In answering Item 2 in this statement of eligibility as to matters peculiarly
within the knowledge of the obligor or its directors, the trustee has relied
upon information furnished to it by the obligor and will rely on information
to be furnished by the obligor and the trustee disclaims responsibility for
the accuracy or completeness of such information.
---------------------
Pursuant to the requirements of the Trust Indenture Act of 1939, the trustee,
United States Trust Company of New York, a corporation organized and existing
under the laws of the State of New York, has duly caused this statement of
eligibility to be signed on its behalf by the undersigned, thereunto duly
authorized, all in the City of New York, and State of New York, on the 12th
day of March, 1997.
UNITED STATES TRUST COMPANY
OF NEW YORK, Trustee
By: /s/ Xxxxx X. Xxxxx
---------------------
Xxxxx X. Xxxxx
Vice President
-3-
EXHIBIT T-1.6
The consent of the trustee required by Section 321(b) of the Act.

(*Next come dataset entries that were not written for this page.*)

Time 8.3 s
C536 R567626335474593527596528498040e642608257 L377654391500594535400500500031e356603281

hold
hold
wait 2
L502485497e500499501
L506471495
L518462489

United States Trust Company of New York
000 Xxxx 00xx Xxxxxx
Xxx Xxxx, XX 00000
September 1, 1995
Securities and Exchange Commission
000 0xx Xxxxxx, X.X.
Washington, DC 20549
Gentlemen:
Pursuant to the provisions of Section 321(b) of the Trust Indenture Act of
1939, as amended by the Trust Indenture Reform Act of 1990, and subject to
the limitations set forth therein, United States Trust Company of New York
("U.S. Trust") hereby consents that reports of examinations of U.S. Trust by
Federal, State, Territorial or District authorities may be furnished by such
authorities to the Securities and Exchange Commission upon request therefor.
Very truly yours,
UNITED STATES TRUST COMPANY
OF NEW YORK
/s/ Xxxxxx X. Xxxxx
-----------------------
By: Xxxxxx X. Xxxxx
Senior Vice President
EXHIBIT T-1.7
UNITED STATES TRUST COMPANY OF NEW YORK
CONSOLIDATED STATEMENT OF CONDITION
SEPTEMBER 30, 1996
(IN THOUSANDS)
ASSETS
Cash and Due from Banks $ 38,257
Short-Term Investments 82,377
Securities, Available for Sale 861,975
Loans 1,404,930
Less: Allowance for Credit Losses 13,048
----------
Net Loans 1,391,882
Premises and Equipment 60,012
Other Assets 133,673
----------
TOTAL ASSETS $2,568,176
----------
----------
LIABILITIES
Deposits:
Non-Interest Bearing $ 466,849
Interest Bearing 1,433,894
----------
Total Deposits 1,900,743
Short-Term Credit Facilities 369,045
Accounts Payable and Accrued Liabilities 143,604
----------
TOTAL LIABILITIES $2,413,392
----------
----------
STOCKHOLDER'S EQUITY
Common Stock 14,995
Capital Surplus 42,394
Retained Earnings 98,402
Unrealized Gains (Losses) on Securities
Available for Sale, Net of Taxes (1,007)
----------
TOTAL STOCKHOLDER'S EQUITY 154,784
----------
TOTAL LIABILITIES AND
STOCKHOLDER'S EQUITY $2,568,176
----------
----------
I, Xxxxxxx X. Xxxxxxxx, Senior Vice President & Comptroller of the named bank
do hereby declare that this Statement of Condition has been prepared in
conformance with the instructions issued by the appropriate regulatory
authority and is true to the best of my knowledge and belief.